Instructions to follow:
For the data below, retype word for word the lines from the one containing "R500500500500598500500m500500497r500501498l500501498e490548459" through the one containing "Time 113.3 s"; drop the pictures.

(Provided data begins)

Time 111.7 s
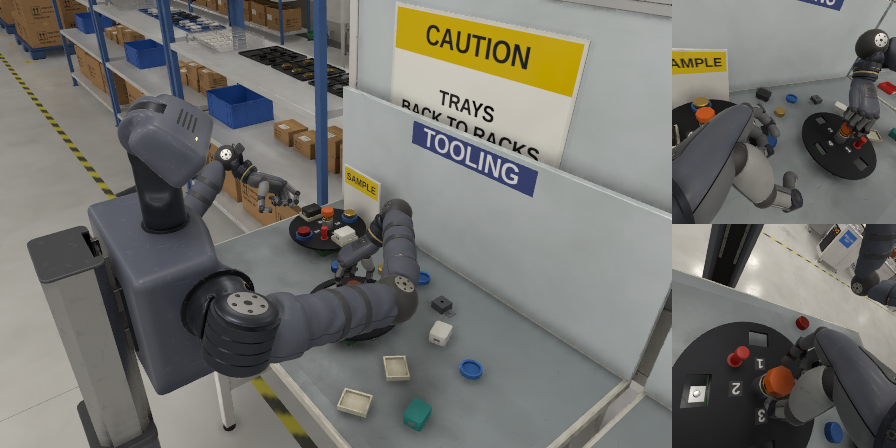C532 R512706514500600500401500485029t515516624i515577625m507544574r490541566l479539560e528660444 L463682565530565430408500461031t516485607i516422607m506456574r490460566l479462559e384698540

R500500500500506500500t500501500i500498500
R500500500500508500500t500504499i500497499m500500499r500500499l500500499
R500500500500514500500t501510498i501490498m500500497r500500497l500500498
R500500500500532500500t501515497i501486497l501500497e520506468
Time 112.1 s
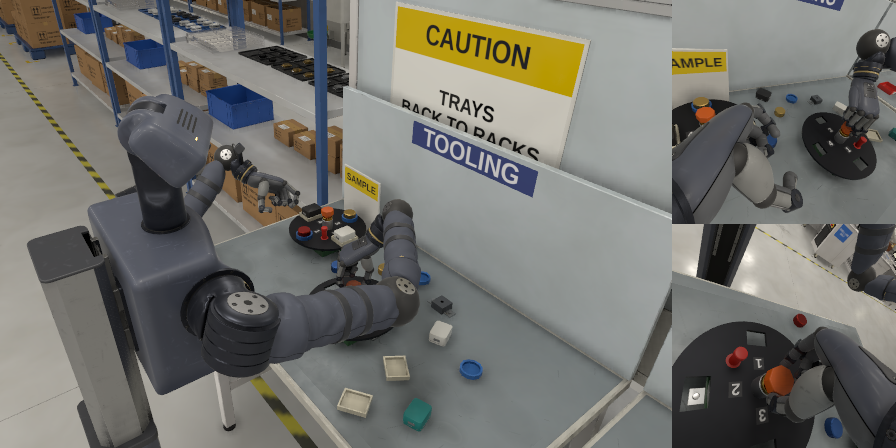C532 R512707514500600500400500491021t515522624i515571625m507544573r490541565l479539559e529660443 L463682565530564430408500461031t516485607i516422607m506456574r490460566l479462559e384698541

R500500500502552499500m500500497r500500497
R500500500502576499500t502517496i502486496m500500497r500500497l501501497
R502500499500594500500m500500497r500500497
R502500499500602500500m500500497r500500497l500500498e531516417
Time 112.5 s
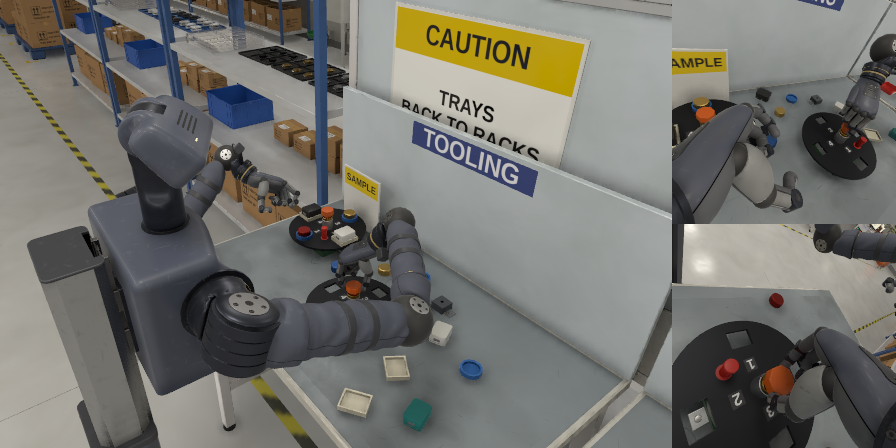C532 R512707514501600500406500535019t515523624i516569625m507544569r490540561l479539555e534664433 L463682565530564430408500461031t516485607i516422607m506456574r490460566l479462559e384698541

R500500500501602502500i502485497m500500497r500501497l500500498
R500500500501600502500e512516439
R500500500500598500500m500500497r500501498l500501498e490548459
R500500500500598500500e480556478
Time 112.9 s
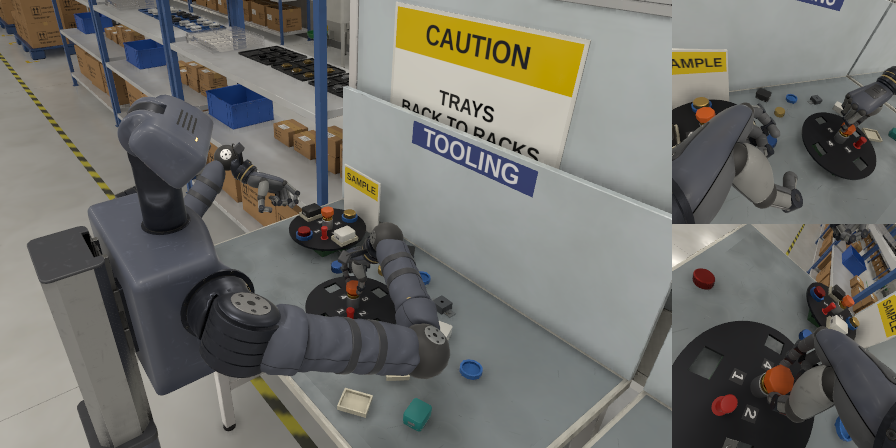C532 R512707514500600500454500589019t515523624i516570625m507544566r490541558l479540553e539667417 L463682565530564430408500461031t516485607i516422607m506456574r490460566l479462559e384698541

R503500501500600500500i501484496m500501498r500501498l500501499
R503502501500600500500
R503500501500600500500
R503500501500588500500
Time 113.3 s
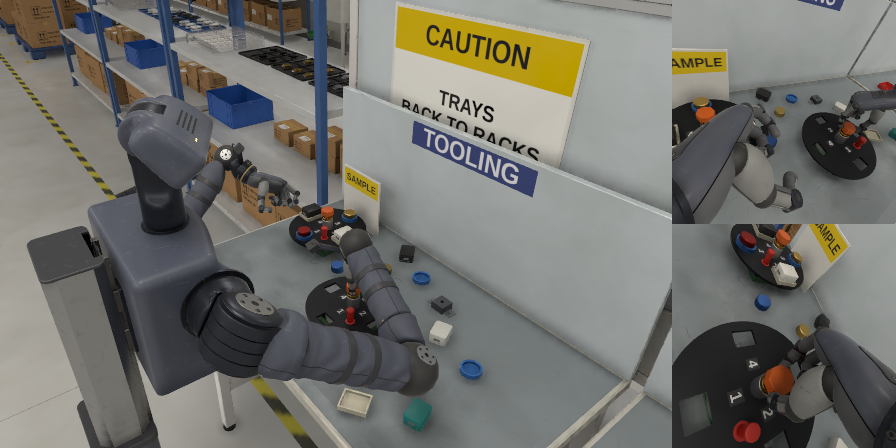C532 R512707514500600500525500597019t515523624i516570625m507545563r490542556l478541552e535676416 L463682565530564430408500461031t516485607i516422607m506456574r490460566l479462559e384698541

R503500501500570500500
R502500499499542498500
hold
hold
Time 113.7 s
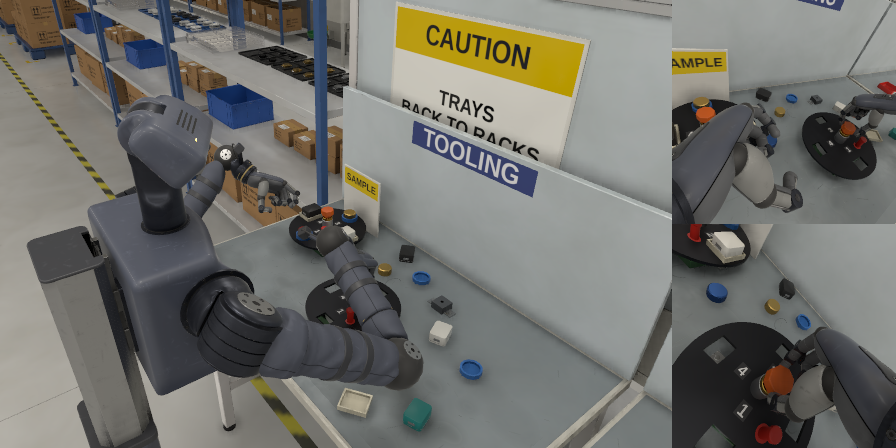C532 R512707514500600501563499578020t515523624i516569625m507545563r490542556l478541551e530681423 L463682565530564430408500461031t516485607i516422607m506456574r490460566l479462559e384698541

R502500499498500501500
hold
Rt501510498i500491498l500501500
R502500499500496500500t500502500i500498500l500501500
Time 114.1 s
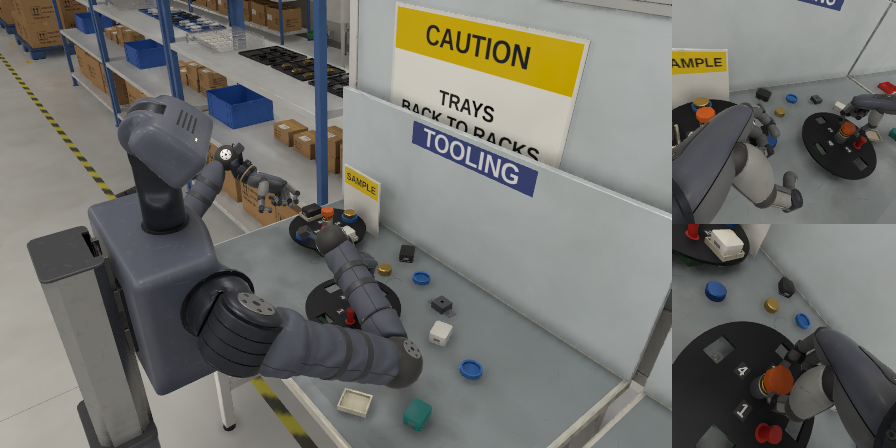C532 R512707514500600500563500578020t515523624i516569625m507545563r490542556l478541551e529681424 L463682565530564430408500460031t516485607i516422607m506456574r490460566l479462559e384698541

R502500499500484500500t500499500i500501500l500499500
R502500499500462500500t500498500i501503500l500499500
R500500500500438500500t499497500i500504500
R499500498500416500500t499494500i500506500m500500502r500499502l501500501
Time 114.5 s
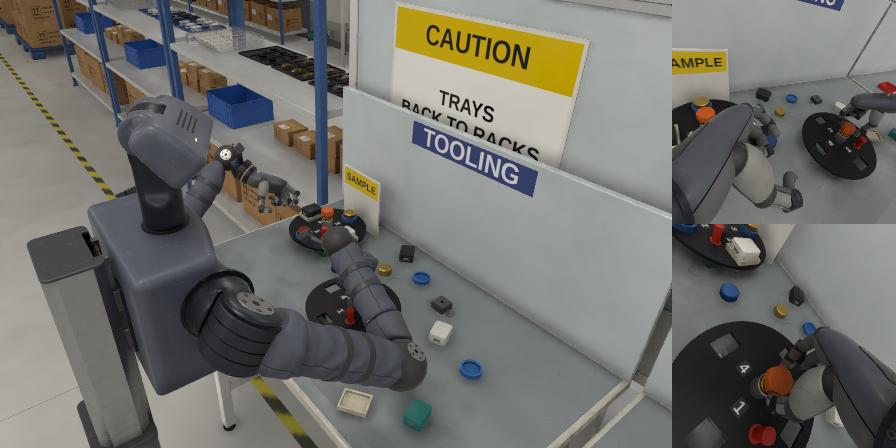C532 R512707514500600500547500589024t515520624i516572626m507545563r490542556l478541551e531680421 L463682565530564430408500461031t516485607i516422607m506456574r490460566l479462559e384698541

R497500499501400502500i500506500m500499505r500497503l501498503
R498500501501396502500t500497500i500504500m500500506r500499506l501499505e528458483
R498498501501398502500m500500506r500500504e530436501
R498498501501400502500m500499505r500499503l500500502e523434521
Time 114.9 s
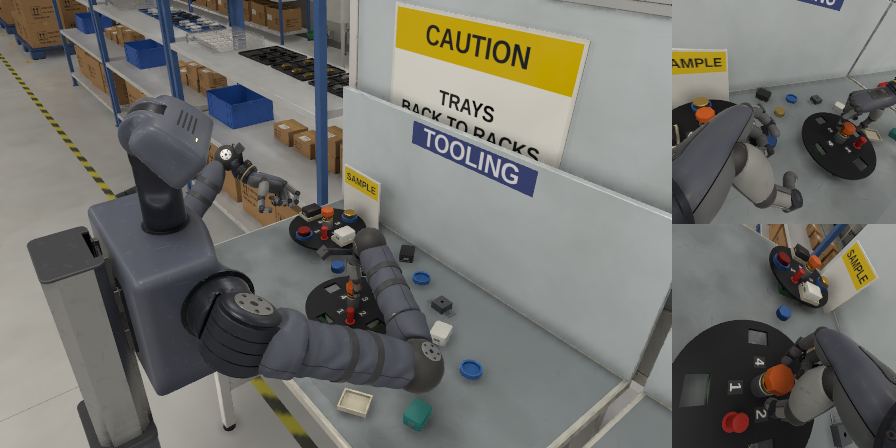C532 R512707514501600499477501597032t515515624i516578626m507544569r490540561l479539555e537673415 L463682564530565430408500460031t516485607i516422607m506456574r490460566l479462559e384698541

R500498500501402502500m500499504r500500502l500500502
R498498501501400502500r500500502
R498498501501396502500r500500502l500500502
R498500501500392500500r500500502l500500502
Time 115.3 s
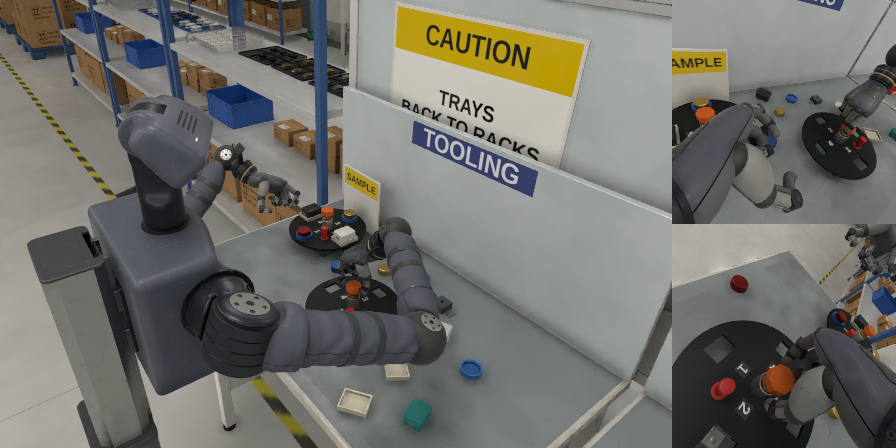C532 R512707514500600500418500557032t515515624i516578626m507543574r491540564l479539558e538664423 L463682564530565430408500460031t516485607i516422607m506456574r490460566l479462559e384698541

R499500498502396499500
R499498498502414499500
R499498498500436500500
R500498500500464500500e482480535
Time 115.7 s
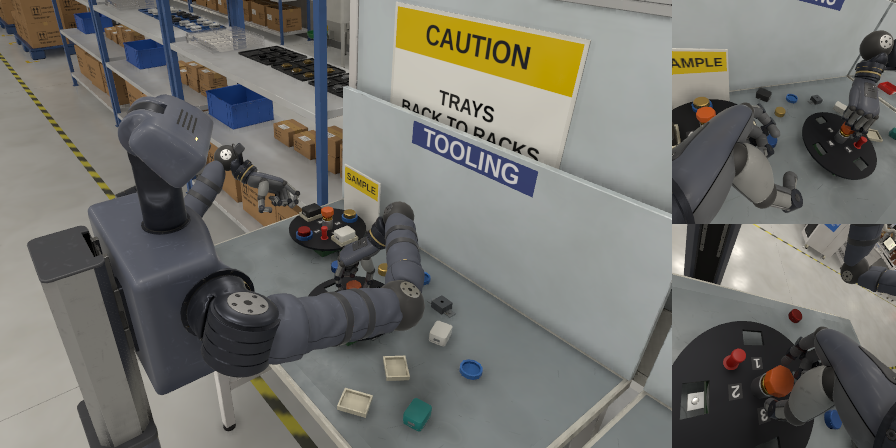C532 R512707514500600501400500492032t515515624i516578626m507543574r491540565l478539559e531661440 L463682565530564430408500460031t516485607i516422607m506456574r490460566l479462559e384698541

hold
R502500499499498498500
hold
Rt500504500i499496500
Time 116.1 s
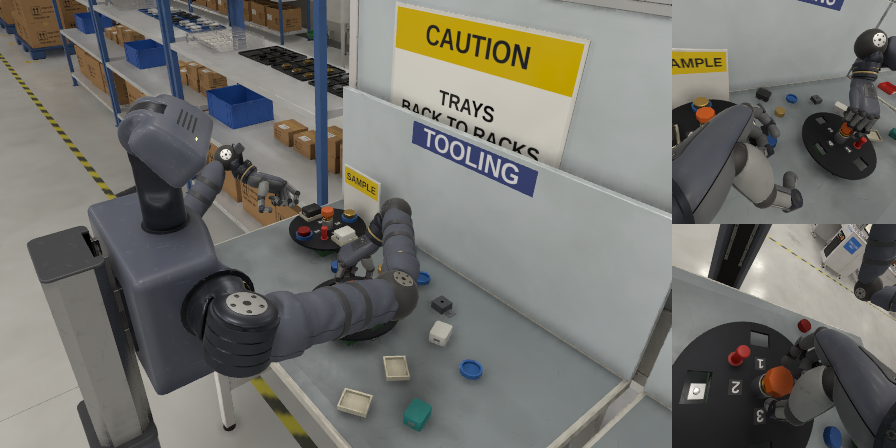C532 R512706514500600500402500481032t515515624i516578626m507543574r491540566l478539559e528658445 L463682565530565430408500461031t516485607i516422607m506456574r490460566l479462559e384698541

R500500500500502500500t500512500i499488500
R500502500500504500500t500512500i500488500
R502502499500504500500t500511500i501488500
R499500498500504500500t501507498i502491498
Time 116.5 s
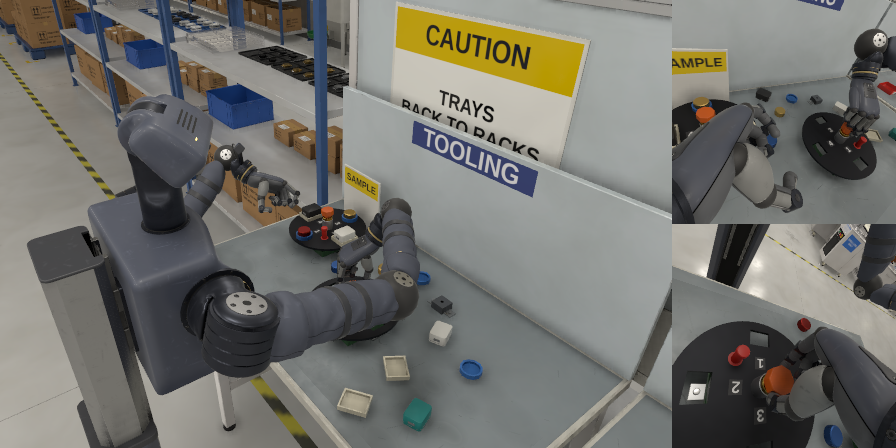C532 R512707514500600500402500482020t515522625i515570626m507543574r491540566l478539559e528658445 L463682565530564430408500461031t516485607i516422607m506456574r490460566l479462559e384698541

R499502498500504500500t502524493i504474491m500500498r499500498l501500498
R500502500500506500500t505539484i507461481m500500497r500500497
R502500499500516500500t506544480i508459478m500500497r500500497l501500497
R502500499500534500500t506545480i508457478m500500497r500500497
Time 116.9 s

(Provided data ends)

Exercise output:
R500500500500598500500m500500497r500501498l500501498e490548459
R500500500500598500500e480556478
Time 112.9 s
C532 R512707514500600500454500589019t515523624i516570625m507544566r490541558l479540553e539667417 L463682565530564430408500461031t516485607i516422607m506456574r490460566l479462559e384698541

R503500501500600500500i501484496m500501498r500501498l500501499
R503502501500600500500
R503500501500600500500
R503500501500588500500
Time 113.3 s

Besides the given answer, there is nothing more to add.